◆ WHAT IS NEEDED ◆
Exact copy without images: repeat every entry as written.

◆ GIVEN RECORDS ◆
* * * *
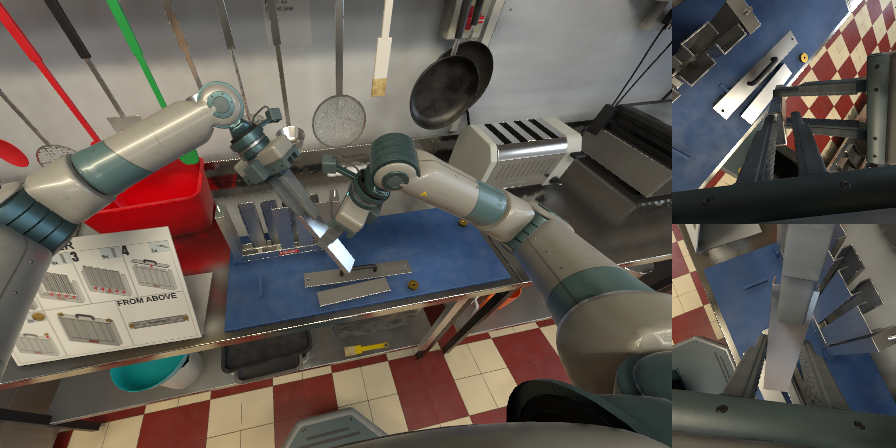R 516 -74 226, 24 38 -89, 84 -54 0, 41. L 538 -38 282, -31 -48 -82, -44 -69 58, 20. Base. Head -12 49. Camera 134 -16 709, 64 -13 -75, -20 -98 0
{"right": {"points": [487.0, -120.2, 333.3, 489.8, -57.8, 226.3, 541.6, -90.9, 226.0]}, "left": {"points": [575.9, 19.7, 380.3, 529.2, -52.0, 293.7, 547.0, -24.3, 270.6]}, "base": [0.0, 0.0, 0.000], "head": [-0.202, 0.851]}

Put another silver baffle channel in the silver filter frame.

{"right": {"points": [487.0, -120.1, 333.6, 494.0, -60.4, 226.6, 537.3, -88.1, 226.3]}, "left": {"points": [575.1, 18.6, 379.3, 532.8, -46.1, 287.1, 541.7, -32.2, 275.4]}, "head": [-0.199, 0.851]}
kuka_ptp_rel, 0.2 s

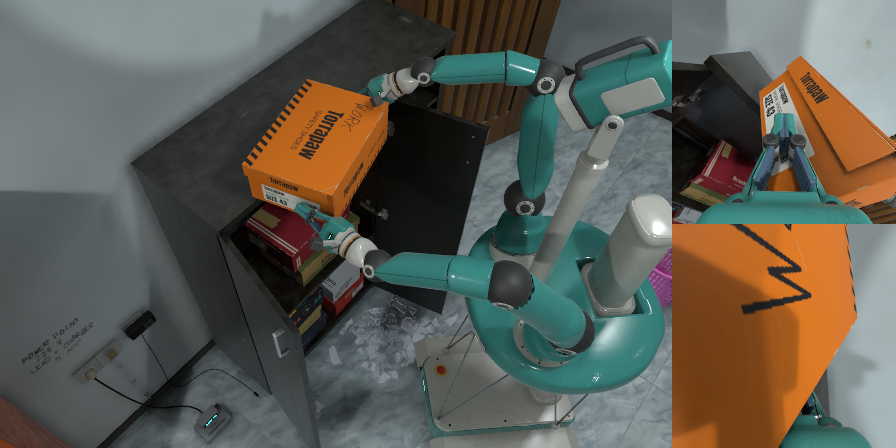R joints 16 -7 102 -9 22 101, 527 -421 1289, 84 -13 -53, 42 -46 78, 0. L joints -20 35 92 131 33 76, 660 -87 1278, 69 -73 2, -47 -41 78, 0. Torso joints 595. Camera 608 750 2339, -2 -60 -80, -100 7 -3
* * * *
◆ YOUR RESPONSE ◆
R 516 -74 226, 24 38 -89, 84 -54 0, 41. L 538 -38 282, -31 -48 -82, -44 -69 58, 20. Base. Head -12 49. Camera 134 -16 709, 64 -13 -75, -20 -98 0
{"right": {"points": [487.0, -120.2, 333.3, 489.8, -57.8, 226.3, 541.6, -90.9, 226.0]}, "left": {"points": [575.9, 19.7, 380.3, 529.2, -52.0, 293.7, 547.0, -24.3, 270.6]}, "base": [0.0, 0.0, 0.000], "head": [-0.202, 0.851]}

Put another silver baffle channel in the silver filter frame.

{"right": {"points": [487.0, -120.1, 333.6, 494.0, -60.4, 226.6, 537.3, -88.1, 226.3]}, "left": {"points": [575.1, 18.6, 379.3, 532.8, -46.1, 287.1, 541.7, -32.2, 275.4]}, "head": [-0.199, 0.851]}
kuka_ptp_rel, 0.2 s

R joints 16 -7 102 -9 22 101, 527 -421 1289, 84 -13 -53, 42 -46 78, 0. L joints -20 35 92 131 33 76, 660 -87 1278, 69 -73 2, -47 -41 78, 0. Torso joints 595. Camera 608 750 2339, -2 -60 -80, -100 7 -3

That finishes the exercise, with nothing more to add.